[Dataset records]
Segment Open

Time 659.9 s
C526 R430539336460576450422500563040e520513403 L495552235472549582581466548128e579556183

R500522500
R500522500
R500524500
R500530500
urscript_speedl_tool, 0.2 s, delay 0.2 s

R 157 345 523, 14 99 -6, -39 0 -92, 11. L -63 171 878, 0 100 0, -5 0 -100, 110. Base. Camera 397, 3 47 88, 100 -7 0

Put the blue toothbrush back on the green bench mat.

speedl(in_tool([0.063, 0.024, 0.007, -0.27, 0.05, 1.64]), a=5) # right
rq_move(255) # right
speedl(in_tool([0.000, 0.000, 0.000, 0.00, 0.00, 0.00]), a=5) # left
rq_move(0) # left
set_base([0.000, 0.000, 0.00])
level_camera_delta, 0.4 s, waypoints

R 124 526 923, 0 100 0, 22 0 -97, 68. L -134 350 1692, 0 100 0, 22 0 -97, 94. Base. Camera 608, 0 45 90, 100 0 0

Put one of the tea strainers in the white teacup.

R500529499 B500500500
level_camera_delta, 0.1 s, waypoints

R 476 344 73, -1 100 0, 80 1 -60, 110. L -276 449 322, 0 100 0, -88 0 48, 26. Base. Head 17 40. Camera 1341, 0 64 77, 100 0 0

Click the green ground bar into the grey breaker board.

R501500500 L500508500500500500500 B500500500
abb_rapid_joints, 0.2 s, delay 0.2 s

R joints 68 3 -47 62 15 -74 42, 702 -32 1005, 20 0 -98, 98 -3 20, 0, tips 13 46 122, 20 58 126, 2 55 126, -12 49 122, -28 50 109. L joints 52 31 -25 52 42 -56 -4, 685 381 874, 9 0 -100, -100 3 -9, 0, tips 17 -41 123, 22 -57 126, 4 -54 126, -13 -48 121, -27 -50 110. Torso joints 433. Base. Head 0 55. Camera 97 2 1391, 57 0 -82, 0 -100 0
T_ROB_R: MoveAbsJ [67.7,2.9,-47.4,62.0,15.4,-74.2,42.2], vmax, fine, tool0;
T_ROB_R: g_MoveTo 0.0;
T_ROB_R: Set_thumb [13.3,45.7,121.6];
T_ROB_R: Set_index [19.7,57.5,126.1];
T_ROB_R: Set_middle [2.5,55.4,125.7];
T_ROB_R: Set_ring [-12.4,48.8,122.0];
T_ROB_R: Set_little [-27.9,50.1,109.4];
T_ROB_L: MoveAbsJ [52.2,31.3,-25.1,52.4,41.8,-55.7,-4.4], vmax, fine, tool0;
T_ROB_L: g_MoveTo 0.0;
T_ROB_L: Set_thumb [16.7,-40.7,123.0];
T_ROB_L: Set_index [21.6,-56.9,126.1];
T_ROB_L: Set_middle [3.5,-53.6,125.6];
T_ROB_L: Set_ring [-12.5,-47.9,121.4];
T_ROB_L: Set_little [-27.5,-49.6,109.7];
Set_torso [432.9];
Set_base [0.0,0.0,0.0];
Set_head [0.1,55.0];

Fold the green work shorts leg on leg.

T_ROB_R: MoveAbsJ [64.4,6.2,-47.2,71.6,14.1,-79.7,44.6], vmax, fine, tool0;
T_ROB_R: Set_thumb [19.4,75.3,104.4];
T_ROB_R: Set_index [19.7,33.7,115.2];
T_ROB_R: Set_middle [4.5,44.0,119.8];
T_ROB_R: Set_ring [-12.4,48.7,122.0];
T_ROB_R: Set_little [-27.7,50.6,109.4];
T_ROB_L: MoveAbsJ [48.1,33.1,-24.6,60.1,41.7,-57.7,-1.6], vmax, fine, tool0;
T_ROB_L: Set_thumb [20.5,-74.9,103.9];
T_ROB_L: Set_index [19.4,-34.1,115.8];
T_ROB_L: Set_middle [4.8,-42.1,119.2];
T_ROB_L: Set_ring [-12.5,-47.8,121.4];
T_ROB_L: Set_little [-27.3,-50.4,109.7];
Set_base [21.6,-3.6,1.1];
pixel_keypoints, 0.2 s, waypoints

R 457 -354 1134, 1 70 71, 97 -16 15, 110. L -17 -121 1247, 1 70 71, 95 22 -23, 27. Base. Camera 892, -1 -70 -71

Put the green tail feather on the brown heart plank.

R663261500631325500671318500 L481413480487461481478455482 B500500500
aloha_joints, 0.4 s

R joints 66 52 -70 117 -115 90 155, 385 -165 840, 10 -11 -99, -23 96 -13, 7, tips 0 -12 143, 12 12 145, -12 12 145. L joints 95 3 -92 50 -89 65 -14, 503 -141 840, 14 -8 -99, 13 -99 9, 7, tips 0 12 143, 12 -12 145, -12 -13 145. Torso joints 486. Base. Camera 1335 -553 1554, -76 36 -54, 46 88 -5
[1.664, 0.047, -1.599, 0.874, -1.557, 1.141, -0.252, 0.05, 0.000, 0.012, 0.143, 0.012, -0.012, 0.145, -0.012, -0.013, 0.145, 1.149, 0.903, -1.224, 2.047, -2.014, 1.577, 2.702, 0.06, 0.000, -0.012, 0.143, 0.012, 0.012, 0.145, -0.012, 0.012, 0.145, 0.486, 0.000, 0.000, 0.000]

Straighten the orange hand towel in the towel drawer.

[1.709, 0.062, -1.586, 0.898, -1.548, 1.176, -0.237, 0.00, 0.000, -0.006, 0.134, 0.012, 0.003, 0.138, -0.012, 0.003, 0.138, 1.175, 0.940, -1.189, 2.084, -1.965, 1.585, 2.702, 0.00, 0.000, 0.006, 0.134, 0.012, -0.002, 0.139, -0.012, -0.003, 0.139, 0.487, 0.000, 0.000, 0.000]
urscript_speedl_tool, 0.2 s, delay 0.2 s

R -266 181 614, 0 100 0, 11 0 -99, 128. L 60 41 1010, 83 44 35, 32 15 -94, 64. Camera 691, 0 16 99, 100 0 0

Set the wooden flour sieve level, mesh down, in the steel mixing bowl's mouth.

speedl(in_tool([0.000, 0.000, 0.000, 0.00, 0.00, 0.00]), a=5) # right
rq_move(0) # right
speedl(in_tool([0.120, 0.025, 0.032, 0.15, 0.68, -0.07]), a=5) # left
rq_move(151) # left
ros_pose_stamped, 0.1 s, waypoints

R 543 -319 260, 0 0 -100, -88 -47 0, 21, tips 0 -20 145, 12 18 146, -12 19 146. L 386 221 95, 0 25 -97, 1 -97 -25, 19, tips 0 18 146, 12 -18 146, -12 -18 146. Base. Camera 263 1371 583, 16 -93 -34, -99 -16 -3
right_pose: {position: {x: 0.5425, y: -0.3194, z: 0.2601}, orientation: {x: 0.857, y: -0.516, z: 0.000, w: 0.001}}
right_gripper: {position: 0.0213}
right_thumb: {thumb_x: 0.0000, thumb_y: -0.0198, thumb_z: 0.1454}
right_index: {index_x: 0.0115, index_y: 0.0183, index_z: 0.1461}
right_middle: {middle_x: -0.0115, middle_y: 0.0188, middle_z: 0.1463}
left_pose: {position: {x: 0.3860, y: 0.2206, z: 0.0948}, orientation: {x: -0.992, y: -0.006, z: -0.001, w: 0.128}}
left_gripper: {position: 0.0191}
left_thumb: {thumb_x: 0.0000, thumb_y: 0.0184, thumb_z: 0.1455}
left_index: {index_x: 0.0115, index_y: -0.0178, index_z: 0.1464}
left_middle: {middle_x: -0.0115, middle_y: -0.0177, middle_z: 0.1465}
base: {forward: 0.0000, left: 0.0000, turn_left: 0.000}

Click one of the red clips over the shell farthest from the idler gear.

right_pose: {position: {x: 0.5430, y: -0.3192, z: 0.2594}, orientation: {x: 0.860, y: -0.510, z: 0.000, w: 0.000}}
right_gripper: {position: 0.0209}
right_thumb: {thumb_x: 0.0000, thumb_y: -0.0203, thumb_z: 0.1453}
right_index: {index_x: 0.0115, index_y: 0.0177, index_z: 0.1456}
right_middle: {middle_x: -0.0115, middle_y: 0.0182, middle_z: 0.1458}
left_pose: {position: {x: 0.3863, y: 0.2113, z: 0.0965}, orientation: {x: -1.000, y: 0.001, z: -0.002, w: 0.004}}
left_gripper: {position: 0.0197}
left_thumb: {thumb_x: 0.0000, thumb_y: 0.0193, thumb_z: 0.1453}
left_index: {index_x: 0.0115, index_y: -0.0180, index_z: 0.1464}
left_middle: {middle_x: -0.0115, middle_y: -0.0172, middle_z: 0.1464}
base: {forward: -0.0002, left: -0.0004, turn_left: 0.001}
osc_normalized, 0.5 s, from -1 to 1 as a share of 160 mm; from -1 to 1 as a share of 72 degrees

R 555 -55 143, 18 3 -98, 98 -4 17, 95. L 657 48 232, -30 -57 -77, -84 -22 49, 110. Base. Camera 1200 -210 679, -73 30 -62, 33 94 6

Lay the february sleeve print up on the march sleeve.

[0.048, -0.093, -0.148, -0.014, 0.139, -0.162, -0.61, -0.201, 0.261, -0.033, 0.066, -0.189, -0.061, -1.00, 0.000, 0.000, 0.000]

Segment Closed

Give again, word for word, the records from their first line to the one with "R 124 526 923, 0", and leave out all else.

Time 659.9 s
C526 R430539336460576450422500563040e520513403 L495552235472549582581466548128e579556183

R500522500
R500522500
R500524500
R500530500
urscript_speedl_tool, 0.2 s, delay 0.2 s

R 157 345 523, 14 99 -6, -39 0 -92, 11. L -63 171 878, 0 100 0, -5 0 -100, 110. Base. Camera 397, 3 47 88, 100 -7 0

Put the blue toothbrush back on the green bench mat.

speedl(in_tool([0.063, 0.024, 0.007, -0.27, 0.05, 1.64]), a=5) # right
rq_move(255) # right
speedl(in_tool([0.000, 0.000, 0.000, 0.00, 0.00, 0.00]), a=5) # left
rq_move(0) # left
set_base([0.000, 0.000, 0.00])
level_camera_delta, 0.4 s, waypoints

R 124 526 923, 0 100 0, 22 0 -97, 68. L -134 350 1692, 0 100 0, 22 0 -97, 94. Base. Camera 608, 0 45 90, 100 0 0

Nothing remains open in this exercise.